As the Syngap+/− population exhibits changes consistent with LTP, we next investigated whether a length-dependent shift exists in the WT population stimulated for cLTP. Our results reveal a striking positive correlation between transcript CDS length and differential expression in the WT ribotag population stimulated for cLTP (*p = 2.2 × 10−16, r = 0.35, R2 = 0.117; Fig. 5C, Extended Data Fig. 5-1C). Nonlinear smoothing using GAMs supports an overall positive relationship between CDS length and transcript upregulation in the cLTP condition, consistent with the linear trend. However, the distribution is not uniform—several of the most highly upregulated transcripts have CDS lengths below 2,500 bp, and a subset of longer transcripts (>2,500 bp) are downregulated, indicating heterogeneity within the length-dependent response. As reported in Chen et al., a significant increase in 3′UTR length is also seen in the upregulated population, along with an increase in total transcript length and 5′UTR length (Fig. 5-2B, Extended Data Table 5-2). The CDS length shift is also observed in a binned analysis across the translatome (<1 kb *p < 2.2 × 10−16, 1–2 kb *p = 7.096 × 10−07, 2–4 kb *p < 2.2 × 10−16, >4 kb *p < 2.2 × 10−16). The same analysis of the LTD population reveals a negative correlation (as previously published; Fig. 5D, Extended Data Fig. 5-1D).
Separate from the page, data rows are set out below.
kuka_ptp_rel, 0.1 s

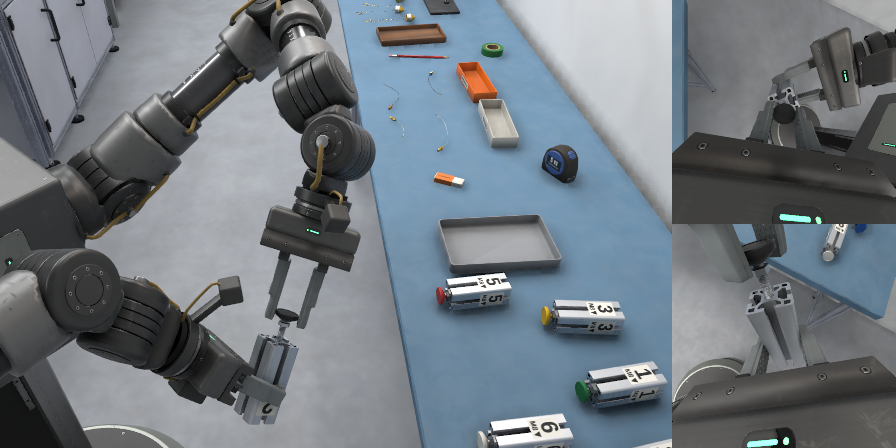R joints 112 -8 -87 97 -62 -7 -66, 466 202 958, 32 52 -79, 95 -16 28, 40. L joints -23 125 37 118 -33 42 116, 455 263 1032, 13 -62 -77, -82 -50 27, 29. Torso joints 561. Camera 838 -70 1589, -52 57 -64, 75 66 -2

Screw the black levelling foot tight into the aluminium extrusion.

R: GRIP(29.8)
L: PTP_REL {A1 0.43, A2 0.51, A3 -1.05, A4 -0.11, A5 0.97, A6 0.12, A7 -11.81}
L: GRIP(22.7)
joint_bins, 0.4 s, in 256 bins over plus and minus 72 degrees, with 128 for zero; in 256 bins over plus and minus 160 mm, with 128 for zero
Together, these results show a positive length-dependent translation shift in Syngap+/− CA1 neurons that matches that seen with induction of cLTP in WT. This stands in stark contrast to the negative length shift seen in Fmr1−/y CA1 neurons and in those induced for mGluR-LTD.
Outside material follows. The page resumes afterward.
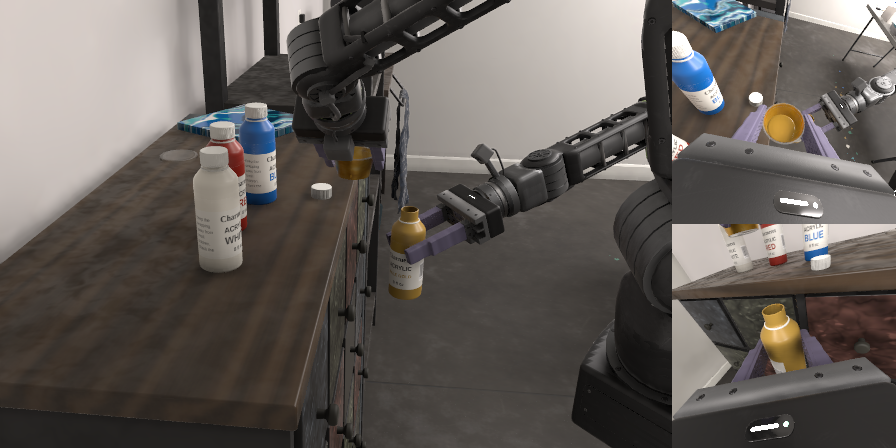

Given the similar upregulation of longer (>2 kb) mRNAs in the Syngap+/− population and in the LTP-induced population, we wondered whether we could observe a profile consistent with persistent synaptic strength in this population. To evaluate this, we performed a GO analysis of the significantly changed transcripts >2 kb in the LTP dataset, the majority of which are upregulated (76%, 321/421; Fig. 5E, Extended Data Table 5-2). This revealed a clear enrichment in axon and dendrite development as well as synaptic structure, consistent with synaptic strengthening. A heatmap comparing these 421 transcripts shows both the opposing expression in LTD and Fmr1−/y populations and a similar expression in the Syngap+/− population. Next, we investigated the >2 kb transcripts significantly changed with mGluR-LTD, the majority of which are downregulated (86.8%, 138/159; Fig. 5F). GO analysis shows that this population is similarly enriched for terms related to axon development and synaptic structure, consistent with a profile for synaptic weakening. A heatmap comparing these 159 transcripts shows both the opposing expression in LTP and Syngap+/− populations and a similar expression in the Fmr1−/y population.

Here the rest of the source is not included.